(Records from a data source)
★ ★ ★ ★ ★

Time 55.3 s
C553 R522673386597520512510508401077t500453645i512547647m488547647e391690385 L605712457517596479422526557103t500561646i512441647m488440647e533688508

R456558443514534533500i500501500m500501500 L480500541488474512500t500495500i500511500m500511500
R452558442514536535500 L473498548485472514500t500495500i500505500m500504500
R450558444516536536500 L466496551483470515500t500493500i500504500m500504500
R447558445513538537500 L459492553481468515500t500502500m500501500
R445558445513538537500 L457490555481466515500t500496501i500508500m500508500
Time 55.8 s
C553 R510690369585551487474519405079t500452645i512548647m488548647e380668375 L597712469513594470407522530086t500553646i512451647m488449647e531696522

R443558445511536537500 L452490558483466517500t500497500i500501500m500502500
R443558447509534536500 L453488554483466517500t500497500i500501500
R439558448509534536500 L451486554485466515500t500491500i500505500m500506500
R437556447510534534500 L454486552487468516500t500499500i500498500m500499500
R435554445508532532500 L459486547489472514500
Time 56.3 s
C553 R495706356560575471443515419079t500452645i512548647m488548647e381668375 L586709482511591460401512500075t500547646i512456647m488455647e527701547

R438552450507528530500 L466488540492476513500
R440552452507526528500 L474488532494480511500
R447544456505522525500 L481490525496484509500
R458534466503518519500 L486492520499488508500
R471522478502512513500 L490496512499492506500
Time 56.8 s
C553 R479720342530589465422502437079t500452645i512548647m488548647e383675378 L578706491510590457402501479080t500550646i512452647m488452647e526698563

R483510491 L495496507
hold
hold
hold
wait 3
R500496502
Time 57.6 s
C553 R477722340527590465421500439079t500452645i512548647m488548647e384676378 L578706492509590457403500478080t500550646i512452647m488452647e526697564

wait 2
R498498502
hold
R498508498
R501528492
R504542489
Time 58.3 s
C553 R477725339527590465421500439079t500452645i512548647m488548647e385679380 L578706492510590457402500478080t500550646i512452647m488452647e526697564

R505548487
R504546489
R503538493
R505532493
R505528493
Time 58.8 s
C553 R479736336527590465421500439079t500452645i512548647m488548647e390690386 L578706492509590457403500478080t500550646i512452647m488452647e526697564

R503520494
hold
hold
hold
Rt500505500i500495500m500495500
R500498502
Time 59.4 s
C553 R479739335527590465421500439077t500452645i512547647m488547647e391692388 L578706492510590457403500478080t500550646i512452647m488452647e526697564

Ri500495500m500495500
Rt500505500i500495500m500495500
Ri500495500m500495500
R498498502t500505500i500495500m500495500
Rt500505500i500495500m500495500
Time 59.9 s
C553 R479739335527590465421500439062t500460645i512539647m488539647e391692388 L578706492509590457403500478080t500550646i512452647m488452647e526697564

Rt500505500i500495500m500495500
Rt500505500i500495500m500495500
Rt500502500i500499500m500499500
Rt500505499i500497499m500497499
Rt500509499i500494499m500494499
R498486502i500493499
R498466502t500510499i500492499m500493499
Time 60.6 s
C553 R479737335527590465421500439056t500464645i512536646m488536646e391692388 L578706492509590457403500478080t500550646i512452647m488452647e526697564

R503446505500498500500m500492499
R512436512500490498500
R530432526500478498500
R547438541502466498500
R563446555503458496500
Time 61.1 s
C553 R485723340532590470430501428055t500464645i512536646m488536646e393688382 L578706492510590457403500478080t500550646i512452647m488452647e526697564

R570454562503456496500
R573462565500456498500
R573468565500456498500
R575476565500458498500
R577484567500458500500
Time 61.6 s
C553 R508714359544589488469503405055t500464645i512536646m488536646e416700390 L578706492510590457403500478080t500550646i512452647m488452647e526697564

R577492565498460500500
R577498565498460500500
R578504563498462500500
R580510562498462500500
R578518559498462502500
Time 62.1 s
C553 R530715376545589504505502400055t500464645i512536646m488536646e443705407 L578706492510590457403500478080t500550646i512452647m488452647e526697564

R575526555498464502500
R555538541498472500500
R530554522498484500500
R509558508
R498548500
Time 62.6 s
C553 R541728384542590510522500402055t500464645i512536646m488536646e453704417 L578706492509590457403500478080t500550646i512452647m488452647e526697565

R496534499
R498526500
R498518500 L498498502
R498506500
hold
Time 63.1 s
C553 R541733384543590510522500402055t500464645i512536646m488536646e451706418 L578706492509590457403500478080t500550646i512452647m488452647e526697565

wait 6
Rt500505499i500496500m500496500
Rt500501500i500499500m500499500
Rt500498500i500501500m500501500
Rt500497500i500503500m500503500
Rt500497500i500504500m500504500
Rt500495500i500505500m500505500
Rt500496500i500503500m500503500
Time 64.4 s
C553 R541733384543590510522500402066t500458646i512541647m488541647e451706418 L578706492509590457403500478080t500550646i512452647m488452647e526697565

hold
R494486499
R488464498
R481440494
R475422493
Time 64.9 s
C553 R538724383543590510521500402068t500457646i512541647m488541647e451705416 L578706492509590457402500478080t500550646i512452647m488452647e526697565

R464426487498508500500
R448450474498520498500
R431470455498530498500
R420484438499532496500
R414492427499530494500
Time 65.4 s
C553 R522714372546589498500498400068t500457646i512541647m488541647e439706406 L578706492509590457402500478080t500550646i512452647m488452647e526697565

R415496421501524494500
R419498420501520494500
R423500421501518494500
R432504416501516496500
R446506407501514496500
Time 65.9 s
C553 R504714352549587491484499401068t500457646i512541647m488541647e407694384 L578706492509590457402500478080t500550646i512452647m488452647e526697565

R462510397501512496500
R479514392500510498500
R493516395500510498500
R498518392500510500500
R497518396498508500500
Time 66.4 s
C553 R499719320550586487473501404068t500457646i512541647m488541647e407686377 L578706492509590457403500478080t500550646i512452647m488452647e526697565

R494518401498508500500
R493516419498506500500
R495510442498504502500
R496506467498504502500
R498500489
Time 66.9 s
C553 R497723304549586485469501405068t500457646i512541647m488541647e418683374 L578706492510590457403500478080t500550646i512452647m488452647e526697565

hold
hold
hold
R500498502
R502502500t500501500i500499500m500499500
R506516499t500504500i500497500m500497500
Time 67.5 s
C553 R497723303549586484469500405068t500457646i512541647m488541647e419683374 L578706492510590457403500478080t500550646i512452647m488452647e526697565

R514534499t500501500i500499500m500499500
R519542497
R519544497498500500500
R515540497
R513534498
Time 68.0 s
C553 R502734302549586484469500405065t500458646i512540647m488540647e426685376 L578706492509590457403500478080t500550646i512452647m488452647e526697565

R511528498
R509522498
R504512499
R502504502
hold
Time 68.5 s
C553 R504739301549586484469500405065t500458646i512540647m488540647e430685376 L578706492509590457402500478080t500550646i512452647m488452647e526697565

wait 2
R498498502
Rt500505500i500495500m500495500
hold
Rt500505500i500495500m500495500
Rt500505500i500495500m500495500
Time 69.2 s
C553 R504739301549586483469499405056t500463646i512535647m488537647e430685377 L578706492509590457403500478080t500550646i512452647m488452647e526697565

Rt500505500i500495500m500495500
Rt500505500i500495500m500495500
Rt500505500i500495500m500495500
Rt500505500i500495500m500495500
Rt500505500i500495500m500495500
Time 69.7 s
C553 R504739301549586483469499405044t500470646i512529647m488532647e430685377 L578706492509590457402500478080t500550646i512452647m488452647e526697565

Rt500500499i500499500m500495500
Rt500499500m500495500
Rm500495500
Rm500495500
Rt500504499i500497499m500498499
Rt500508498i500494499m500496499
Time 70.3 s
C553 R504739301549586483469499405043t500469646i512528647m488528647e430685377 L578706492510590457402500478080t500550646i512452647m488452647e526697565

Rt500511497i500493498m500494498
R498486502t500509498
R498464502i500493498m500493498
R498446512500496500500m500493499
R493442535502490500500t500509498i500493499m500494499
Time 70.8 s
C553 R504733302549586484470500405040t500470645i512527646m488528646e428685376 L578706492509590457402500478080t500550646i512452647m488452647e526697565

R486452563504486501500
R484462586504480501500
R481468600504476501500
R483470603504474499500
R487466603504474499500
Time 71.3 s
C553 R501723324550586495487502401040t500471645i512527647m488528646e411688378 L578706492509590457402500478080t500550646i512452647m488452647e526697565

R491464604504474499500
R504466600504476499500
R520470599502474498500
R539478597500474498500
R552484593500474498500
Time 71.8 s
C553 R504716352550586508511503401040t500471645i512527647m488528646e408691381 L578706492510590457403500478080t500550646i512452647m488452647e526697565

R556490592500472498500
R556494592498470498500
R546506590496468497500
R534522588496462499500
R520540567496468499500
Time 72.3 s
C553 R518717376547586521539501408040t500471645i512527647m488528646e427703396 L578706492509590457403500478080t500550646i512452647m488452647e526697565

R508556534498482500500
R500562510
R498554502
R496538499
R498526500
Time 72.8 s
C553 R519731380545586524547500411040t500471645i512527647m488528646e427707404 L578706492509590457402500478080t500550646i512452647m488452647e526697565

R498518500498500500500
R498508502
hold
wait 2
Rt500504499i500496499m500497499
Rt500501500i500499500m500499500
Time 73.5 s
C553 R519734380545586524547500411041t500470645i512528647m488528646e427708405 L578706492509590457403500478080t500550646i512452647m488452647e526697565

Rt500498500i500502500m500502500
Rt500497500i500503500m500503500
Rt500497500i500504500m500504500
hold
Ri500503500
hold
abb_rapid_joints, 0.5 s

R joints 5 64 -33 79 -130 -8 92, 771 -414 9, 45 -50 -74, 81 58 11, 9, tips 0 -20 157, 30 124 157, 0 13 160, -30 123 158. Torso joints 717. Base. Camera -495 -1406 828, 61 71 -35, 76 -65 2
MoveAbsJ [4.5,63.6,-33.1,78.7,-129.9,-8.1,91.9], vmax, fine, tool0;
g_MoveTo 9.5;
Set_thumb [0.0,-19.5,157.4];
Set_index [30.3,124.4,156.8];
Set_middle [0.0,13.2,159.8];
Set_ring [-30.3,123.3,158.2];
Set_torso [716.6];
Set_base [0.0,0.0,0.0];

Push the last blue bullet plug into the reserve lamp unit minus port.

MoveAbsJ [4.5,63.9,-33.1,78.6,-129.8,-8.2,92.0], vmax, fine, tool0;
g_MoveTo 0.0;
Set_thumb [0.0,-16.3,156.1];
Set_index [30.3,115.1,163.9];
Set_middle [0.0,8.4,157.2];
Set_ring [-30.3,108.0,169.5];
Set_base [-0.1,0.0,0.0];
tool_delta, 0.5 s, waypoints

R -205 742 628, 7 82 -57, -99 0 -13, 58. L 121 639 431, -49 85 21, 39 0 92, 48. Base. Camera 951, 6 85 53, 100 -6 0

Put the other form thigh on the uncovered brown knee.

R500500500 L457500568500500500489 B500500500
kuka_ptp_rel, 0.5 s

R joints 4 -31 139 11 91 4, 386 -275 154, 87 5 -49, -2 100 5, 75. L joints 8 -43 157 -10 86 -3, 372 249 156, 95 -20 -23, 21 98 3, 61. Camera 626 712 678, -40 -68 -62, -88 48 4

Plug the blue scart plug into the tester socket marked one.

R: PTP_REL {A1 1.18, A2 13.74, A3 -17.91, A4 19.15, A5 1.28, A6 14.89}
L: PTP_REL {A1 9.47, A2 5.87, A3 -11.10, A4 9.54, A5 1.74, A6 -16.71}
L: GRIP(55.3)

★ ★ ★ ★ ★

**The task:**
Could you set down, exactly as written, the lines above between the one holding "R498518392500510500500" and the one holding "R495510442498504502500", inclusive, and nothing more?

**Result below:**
R498518392500510500500
R497518396498508500500
Time 66.4 s
C553 R499719320550586487473501404068t500457646i512541647m488541647e407686377 L578706492509590457403500478080t500550646i512452647m488452647e526697565

R494518401498508500500
R493516419498506500500
R495510442498504502500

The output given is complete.